2007/09/18

It always slams me on their birthdays

You know all that partying that happens at birthdays? Well, I think it's a cover. It's the same kind of cover as bands playing when the soldiers are marching out to war. It's the same kind of cover as a party for the circumcision or the weaning of the child, and it's the same kind of cover as our very weird modern notion of "celebrating the life of" the deceased instead of mourning our own loss.

And today, on the twenty-third birthday of my oldest child, I want to cry. All day. Alone. I just want to feel my own feelings of grief and separation and the passage of time.

Okayokayokay. I know. I do. I know it's a cause for rejoicing too. And so are the successful and still living first eight days of the life of a new son and so is the fact of the childhood of survival into the preschool years. Most of the really scary diseases are past by then. The kid is still alive. The kid can safely be weaned. Yay. But at these parties, when the patriarchs rejoice, the mother whose child has outgrown her cries. She is comforted by other mothers and grandmothers. The children do not know why she cries. For a child, the fact of another birthday is good news. Pass that weeping woman a large cloth on which to wipe her tears.

The victories of soldiers and the heroism of the ones who struggle - I get it - I do celebrate it. I understand it, I tell you. "I have finished the course. I have fought the good fight." I get it. It's good. I know that. And I'm sure I'll feel it again.

But today, as far as I'm concerned, all the birthday candles in the whole world can just melt into a formless mass of the sum of the weak, unspecified pastel color they always come in, and all those insipid little white swirly stripes that go up their sides can just disappear into the blob. Put out the candles and trod on the cakes. Stop that horrid singing and for heavens sake please do not blow on even one grating, jarring, nasty little whistle or kazoo. I don't want to hear that stuff today. I just don't.

You know what has to happen for love to happen? Honest to goodness sacrifice - that's what. Death. Blood. The obliteration of something you have already loved - it has to die so that the living love can be there next. That's what has to happen. I hate this.

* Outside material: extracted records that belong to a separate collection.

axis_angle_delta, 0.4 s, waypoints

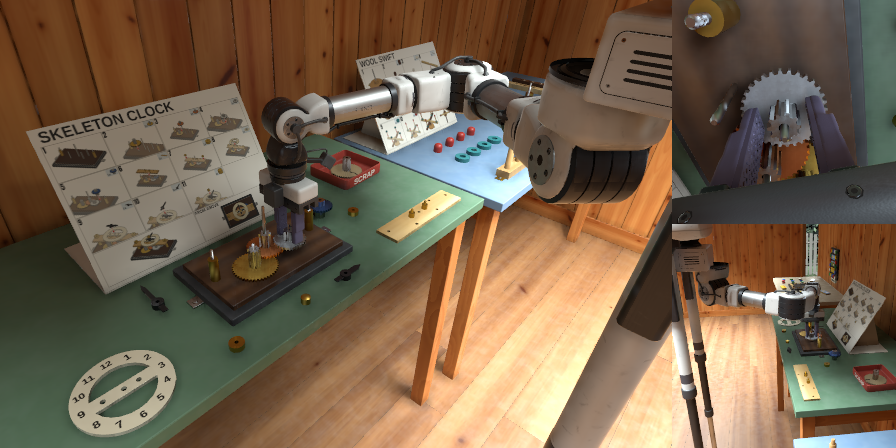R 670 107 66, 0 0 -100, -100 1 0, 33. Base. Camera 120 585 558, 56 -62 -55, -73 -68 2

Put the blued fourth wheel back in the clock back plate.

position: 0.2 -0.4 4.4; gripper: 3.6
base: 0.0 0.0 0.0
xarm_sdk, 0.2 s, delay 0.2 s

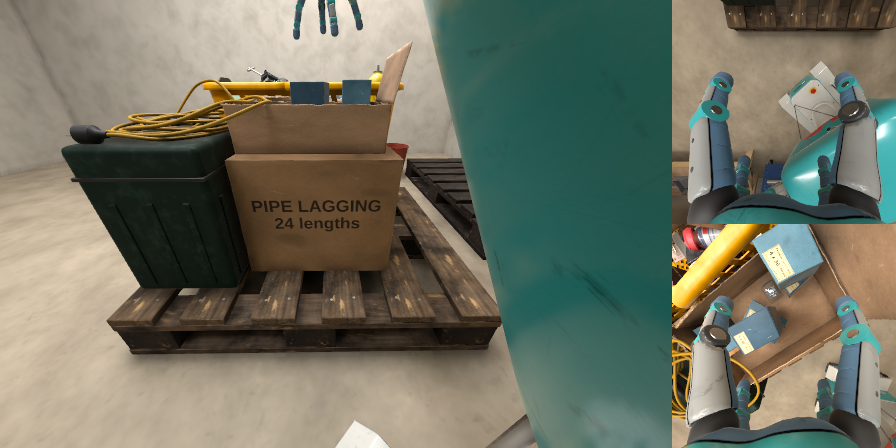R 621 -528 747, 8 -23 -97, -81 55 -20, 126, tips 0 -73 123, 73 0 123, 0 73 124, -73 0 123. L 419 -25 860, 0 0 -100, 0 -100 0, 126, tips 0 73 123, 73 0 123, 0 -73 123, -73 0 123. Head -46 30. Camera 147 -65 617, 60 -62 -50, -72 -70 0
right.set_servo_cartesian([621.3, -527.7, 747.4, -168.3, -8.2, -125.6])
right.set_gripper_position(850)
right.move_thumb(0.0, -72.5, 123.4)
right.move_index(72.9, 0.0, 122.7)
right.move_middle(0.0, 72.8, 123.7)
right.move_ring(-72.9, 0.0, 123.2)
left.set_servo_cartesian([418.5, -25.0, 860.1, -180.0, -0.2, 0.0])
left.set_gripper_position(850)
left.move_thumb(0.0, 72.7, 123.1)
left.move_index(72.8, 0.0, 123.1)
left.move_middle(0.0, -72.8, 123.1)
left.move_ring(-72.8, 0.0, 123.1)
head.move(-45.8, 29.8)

Today I just want to throw everyone else out of the house and have a good stormy fit of tears and sobs and a loud and adamant refusal. I want to throw things at the walls and lie down on the floor and beat it with my fists. I won't do it - I refuse to be happy that my baby is the soldier now. Okay? Hear that, Father Time? I refuse. I just won't do it. I can't. You can't make me.

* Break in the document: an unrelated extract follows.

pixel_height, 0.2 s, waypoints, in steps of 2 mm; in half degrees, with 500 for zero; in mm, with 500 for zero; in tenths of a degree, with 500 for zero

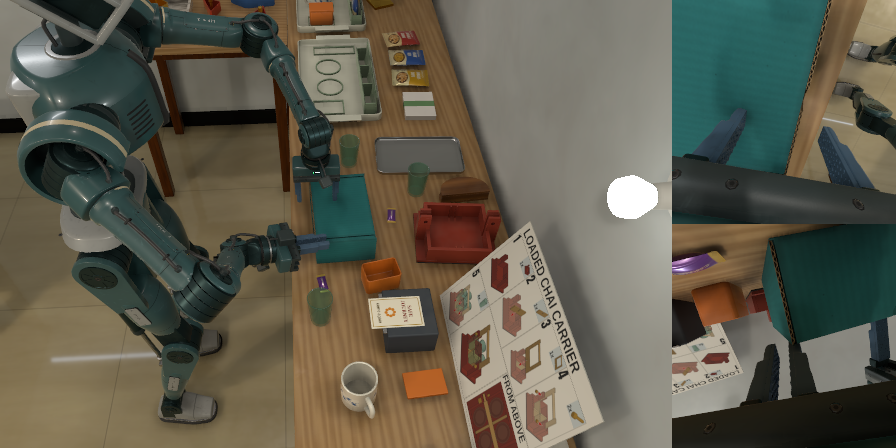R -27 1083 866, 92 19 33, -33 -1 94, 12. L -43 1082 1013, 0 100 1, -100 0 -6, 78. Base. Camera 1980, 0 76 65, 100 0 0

Today I remember what she felt like in my arms as we left the clinic that day to take her home with us, and I remember how tiny she was in the hands of my husband, and I remember every pink ruffle and soft bedtime story and blanky and dolly and script. That's what she used to do. She used to give me a script. She'd say, "You say, '___________.' And then I'll say, '_________.'" This would go on for several dictated exchanges, and I could never remember all of them (in order) to her satisfaction, and she would become quite overtly "patient" with me, and repeat the whole thing again until I got it right. I remember all of that.

And I DON'T WANT to move on. I won't do it, I tell you. I won't.

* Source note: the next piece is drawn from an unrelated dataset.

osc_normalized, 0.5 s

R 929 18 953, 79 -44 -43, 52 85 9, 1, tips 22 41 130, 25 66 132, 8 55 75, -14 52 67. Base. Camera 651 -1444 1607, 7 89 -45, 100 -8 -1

Those were my BABIES, for cryin' out loud.

And the last time I could really take care of them was before they were born. From that time on, in increasing intensity, their safety and food and care, and the shelter of them has been further and further away from me.

During labor and delivery, there is a point at which the (unmedicated, not interfered with) mother says, with absolute and utter certainty, "I can't." In that moment, she knows for a fact that she simply cannot deliver this baby into the world. The baby is arriving, and everyone else in the room knows it. But in that moment, before she begins to bring forth that new person into its own life, and before that new person must begin to breathe and eat for itself, its mother knows this to be an insanity. She knows it to be an impossibility. She can't do it. She knows she can't. It is the first taste of this knowledge. There are more to come, but this is the first. She cannot do it.

And then she does.

And she does it over and over and over.

Today ... on the 23rd birthday of my firstborn child, I can't.

Somebody bring that weeping woman something to cry into, and take her from the room. She's really bringing down the party.

1 comment:

Carol Whipps said...

I am SO weeping with you -- and I never even bore a child!! This is a great piece, Steph.